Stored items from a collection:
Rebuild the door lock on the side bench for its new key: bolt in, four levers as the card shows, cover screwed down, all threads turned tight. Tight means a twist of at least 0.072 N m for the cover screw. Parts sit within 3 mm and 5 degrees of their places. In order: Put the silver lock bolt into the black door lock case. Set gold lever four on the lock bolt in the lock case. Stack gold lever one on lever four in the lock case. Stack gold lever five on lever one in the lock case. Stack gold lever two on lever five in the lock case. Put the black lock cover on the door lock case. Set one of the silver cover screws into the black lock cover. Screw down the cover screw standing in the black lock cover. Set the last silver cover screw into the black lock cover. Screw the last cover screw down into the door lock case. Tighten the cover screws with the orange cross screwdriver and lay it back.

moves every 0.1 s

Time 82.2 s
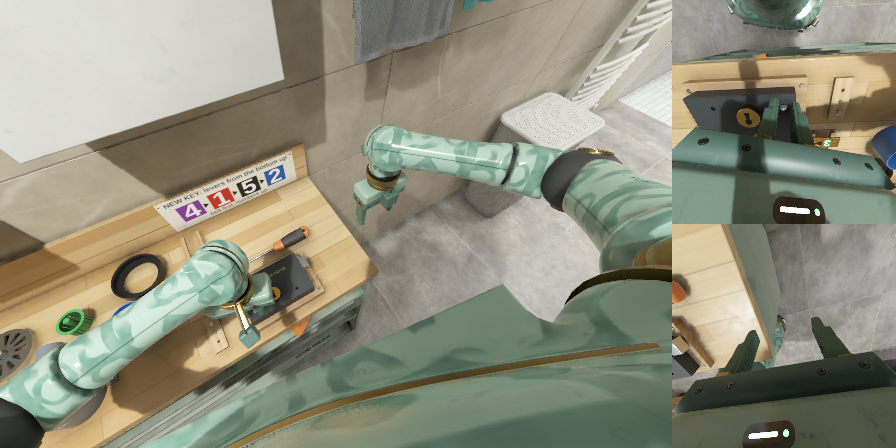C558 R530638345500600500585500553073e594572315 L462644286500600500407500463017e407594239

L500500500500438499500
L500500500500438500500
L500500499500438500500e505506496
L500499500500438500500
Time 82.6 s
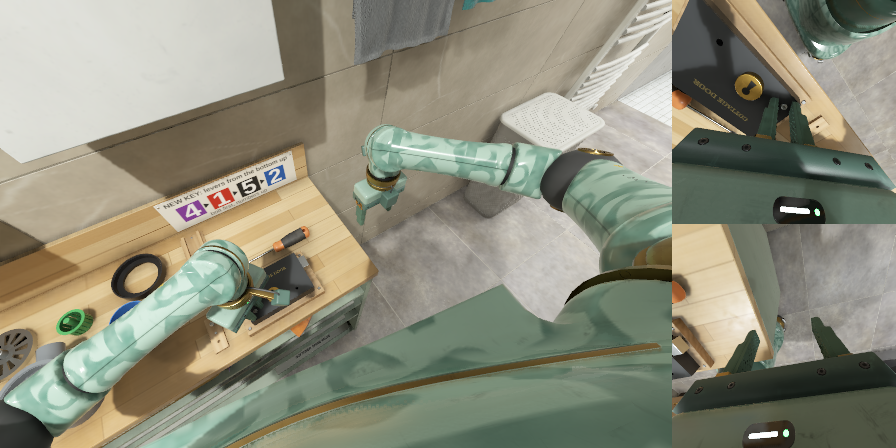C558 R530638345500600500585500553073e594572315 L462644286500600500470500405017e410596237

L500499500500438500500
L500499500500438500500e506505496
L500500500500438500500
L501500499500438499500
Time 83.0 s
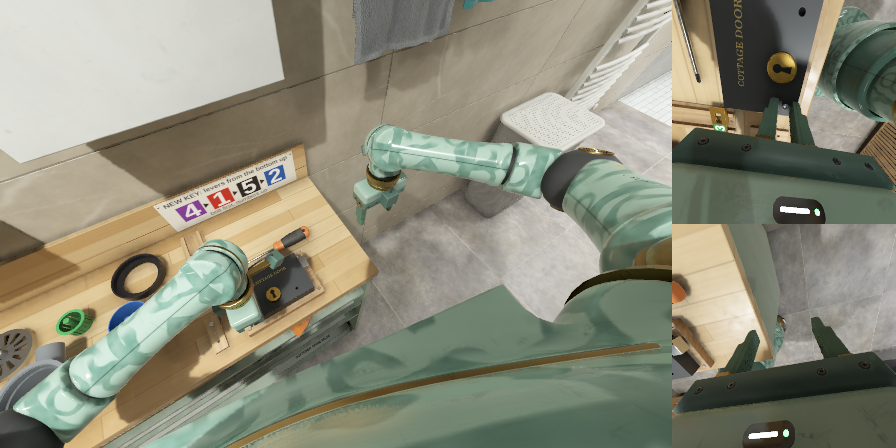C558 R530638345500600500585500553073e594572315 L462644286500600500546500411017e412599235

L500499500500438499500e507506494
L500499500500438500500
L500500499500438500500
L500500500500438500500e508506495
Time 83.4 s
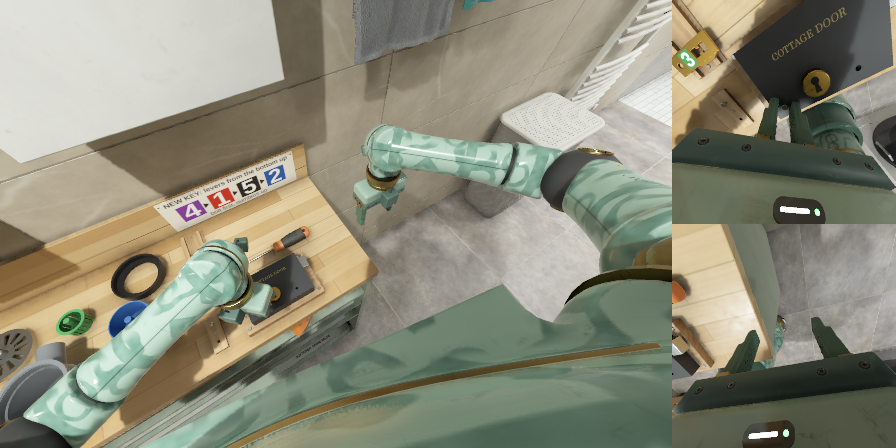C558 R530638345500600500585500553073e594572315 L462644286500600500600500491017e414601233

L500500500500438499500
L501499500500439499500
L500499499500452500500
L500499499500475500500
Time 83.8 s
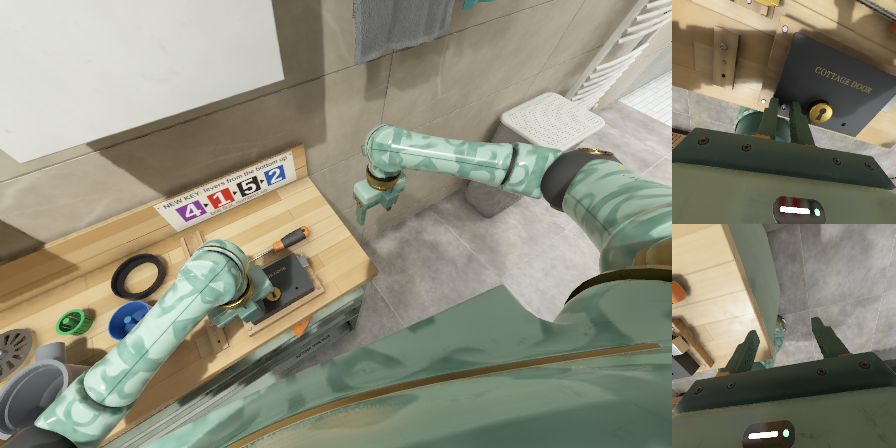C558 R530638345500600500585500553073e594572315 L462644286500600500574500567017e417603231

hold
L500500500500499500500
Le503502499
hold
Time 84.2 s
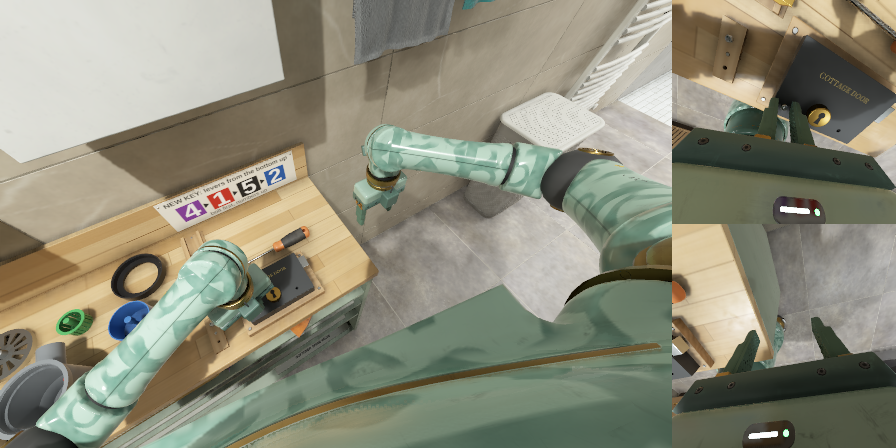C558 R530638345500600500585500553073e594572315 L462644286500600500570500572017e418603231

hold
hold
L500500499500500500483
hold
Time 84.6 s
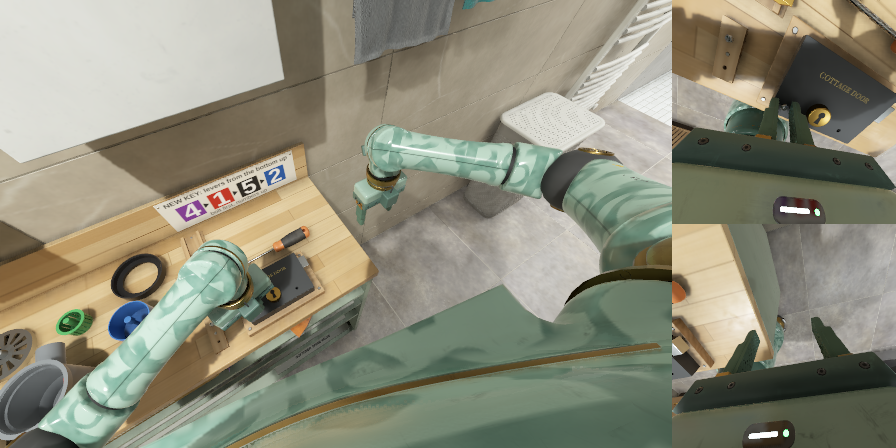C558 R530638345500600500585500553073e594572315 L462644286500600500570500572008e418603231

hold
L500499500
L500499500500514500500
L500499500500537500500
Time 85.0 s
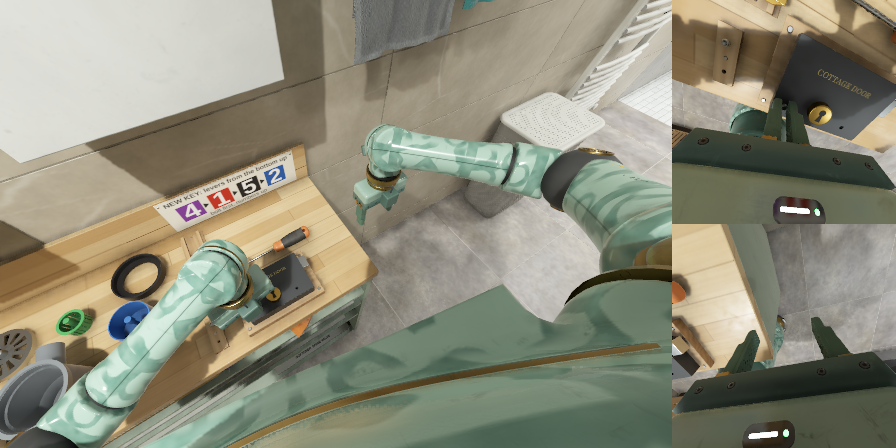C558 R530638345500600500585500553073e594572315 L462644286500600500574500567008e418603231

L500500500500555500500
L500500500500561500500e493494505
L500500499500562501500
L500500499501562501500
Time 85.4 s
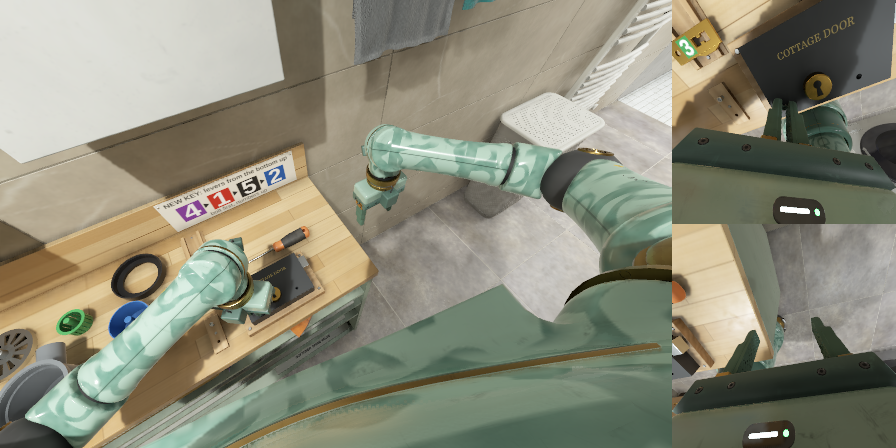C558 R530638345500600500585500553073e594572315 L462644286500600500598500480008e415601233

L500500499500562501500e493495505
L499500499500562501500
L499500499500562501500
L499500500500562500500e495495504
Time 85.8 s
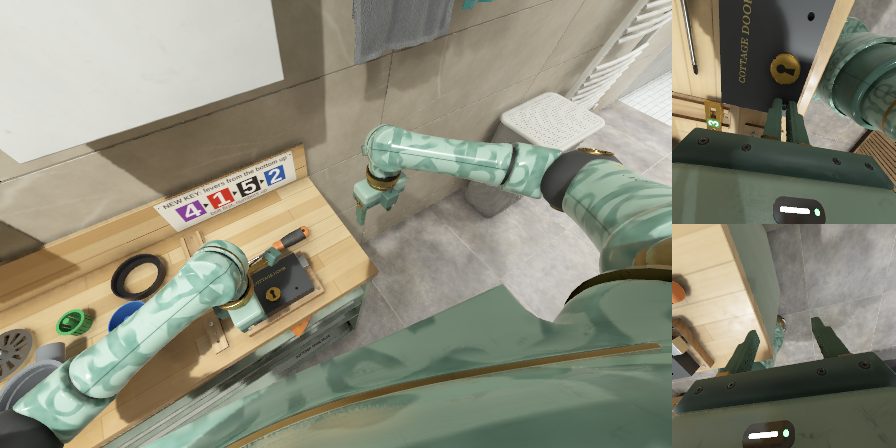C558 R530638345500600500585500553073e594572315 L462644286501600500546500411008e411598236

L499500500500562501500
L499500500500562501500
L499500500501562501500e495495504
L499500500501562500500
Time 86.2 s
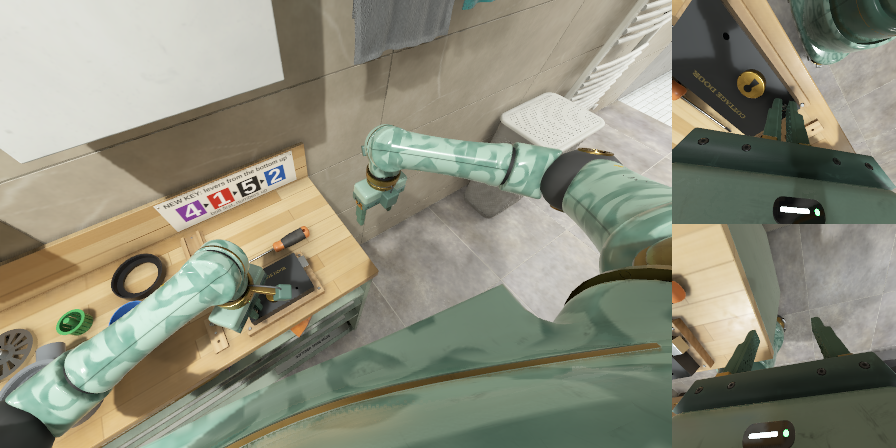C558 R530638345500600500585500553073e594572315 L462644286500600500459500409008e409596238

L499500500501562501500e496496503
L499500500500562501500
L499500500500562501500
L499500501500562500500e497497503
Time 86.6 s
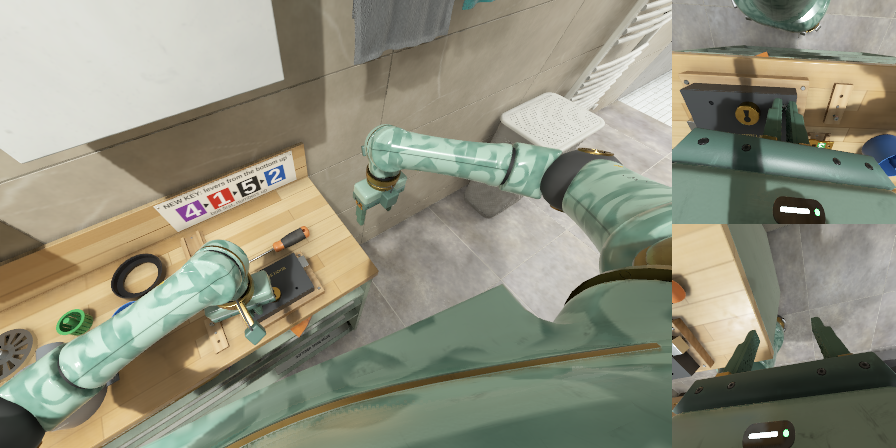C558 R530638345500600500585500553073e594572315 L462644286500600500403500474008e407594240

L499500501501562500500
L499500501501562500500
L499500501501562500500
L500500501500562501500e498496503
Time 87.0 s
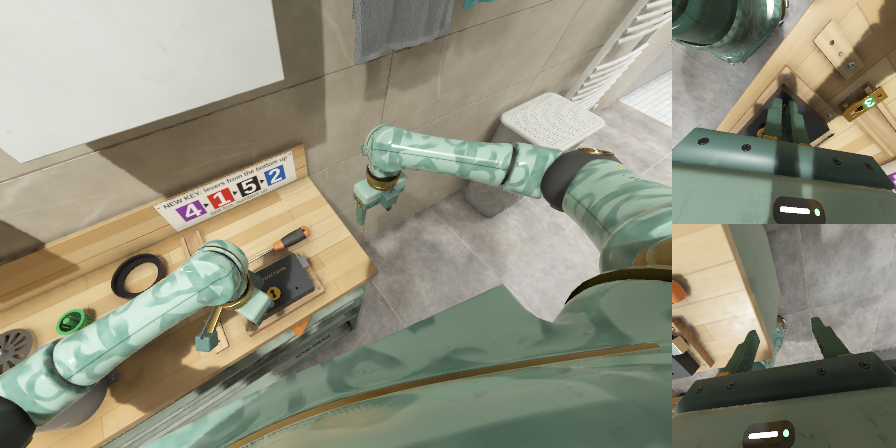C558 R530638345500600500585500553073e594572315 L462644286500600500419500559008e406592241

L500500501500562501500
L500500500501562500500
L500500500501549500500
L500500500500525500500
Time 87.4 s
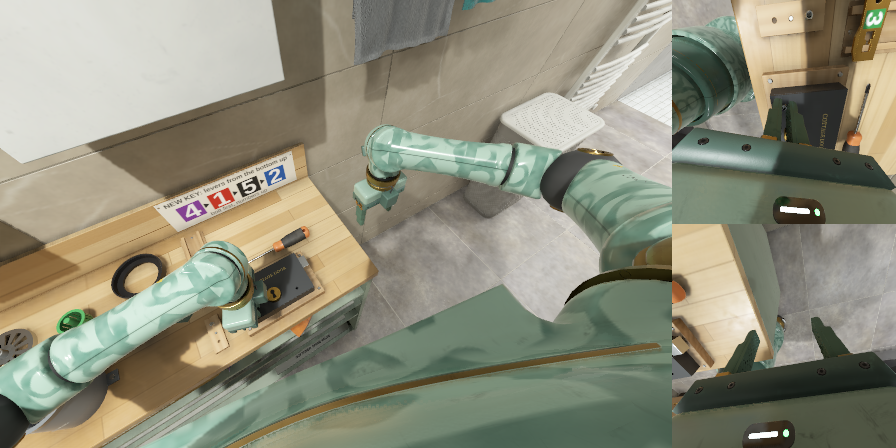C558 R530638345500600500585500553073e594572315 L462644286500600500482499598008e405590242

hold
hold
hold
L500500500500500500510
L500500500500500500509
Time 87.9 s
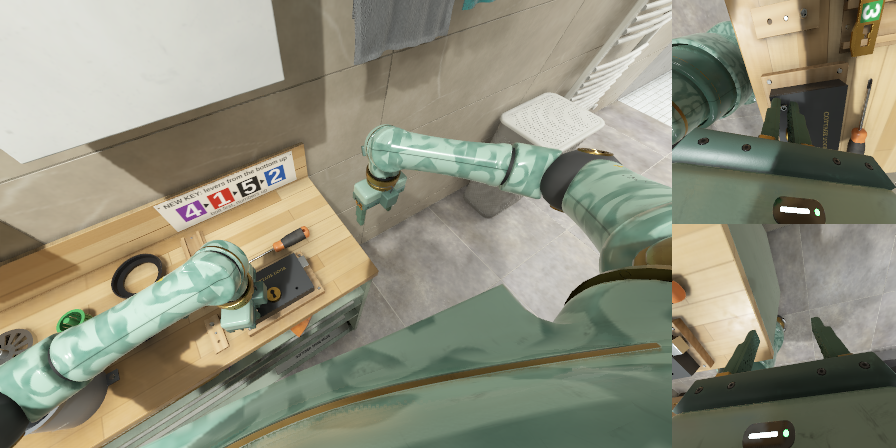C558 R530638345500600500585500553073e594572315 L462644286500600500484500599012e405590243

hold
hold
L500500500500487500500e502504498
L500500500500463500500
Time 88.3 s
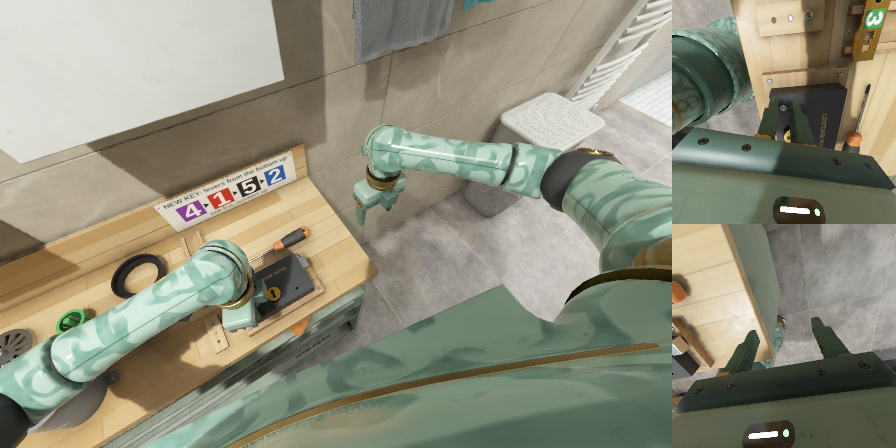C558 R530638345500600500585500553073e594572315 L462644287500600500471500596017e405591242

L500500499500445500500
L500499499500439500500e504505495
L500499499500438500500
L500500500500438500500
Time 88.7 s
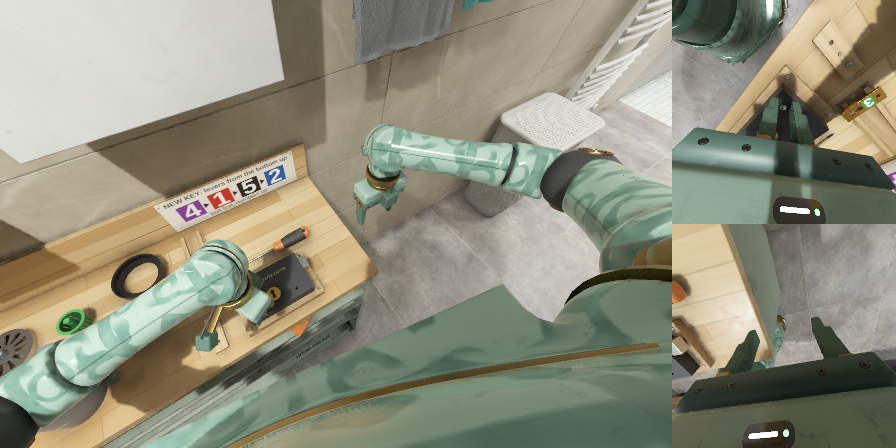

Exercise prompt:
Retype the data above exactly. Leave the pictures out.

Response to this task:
Rebuild the door lock on the side bench for its new key: bolt in, four levers as the card shows, cover screwed down, all threads turned tight. Tight means a twist of at least 0.072 N m for the cover screw. Parts sit within 3 mm and 5 degrees of their places. In order: Put the silver lock bolt into the black door lock case. Set gold lever four on the lock bolt in the lock case. Stack gold lever one on lever four in the lock case. Stack gold lever five on lever one in the lock case. Stack gold lever two on lever five in the lock case. Put the black lock cover on the door lock case. Set one of the silver cover screws into the black lock cover. Screw down the cover screw standing in the black lock cover. Set the last silver cover screw into the black lock cover. Screw the last cover screw down into the door lock case. Tighten the cover screws with the orange cross screwdriver and lay it back.

moves every 0.1 s

Time 82.2 s
C558 R530638345500600500585500553073e594572315 L462644286500600500407500463017e407594239

L500500500500438499500
L500500500500438500500
L500500499500438500500e505506496
L500499500500438500500
Time 82.6 s
C558 R530638345500600500585500553073e594572315 L462644286500600500470500405017e410596237

L500499500500438500500
L500499500500438500500e506505496
L500500500500438500500
L501500499500438499500
Time 83.0 s
C558 R530638345500600500585500553073e594572315 L462644286500600500546500411017e412599235

L500499500500438499500e507506494
L500499500500438500500
L500500499500438500500
L500500500500438500500e508506495
Time 83.4 s
C558 R530638345500600500585500553073e594572315 L462644286500600500600500491017e414601233

L500500500500438499500
L501499500500439499500
L500499499500452500500
L500499499500475500500
Time 83.8 s
C558 R530638345500600500585500553073e594572315 L462644286500600500574500567017e417603231

hold
L500500500500499500500
Le503502499
hold
Time 84.2 s
C558 R530638345500600500585500553073e594572315 L462644286500600500570500572017e418603231

hold
hold
L500500499500500500483
hold
Time 84.6 s
C558 R530638345500600500585500553073e594572315 L462644286500600500570500572008e418603231

hold
L500499500
L500499500500514500500
L500499500500537500500
Time 85.0 s
C558 R530638345500600500585500553073e594572315 L462644286500600500574500567008e418603231

L500500500500555500500
L500500500500561500500e493494505
L500500499500562501500
L500500499501562501500
Time 85.4 s
C558 R530638345500600500585500553073e594572315 L462644286500600500598500480008e415601233

L500500499500562501500e493495505
L499500499500562501500
L499500499500562501500
L499500500500562500500e495495504
Time 85.8 s
C558 R530638345500600500585500553073e594572315 L462644286501600500546500411008e411598236

L499500500500562501500
L499500500500562501500
L499500500501562501500e495495504
L499500500501562500500
Time 86.2 s
C558 R530638345500600500585500553073e594572315 L462644286500600500459500409008e409596238

L499500500501562501500e496496503
L499500500500562501500
L499500500500562501500
L499500501500562500500e497497503
Time 86.6 s
C558 R530638345500600500585500553073e594572315 L462644286500600500403500474008e407594240

L499500501501562500500
L499500501501562500500
L499500501501562500500
L500500501500562501500e498496503
Time 87.0 s
C558 R530638345500600500585500553073e594572315 L462644286500600500419500559008e406592241

L500500501500562501500
L500500500501562500500
L500500500501549500500
L500500500500525500500
Time 87.4 s
C558 R530638345500600500585500553073e594572315 L462644286500600500482499598008e405590242

hold
hold
hold
L500500500500500500510
L500500500500500500509
Time 87.9 s
C558 R530638345500600500585500553073e594572315 L462644286500600500484500599012e405590243

hold
hold
L500500500500487500500e502504498
L500500500500463500500
Time 88.3 s
C558 R530638345500600500585500553073e594572315 L462644287500600500471500596017e405591242

L500500499500445500500
L500499499500439500500e504505495
L500499499500438500500
L500500500500438500500
Time 88.7 s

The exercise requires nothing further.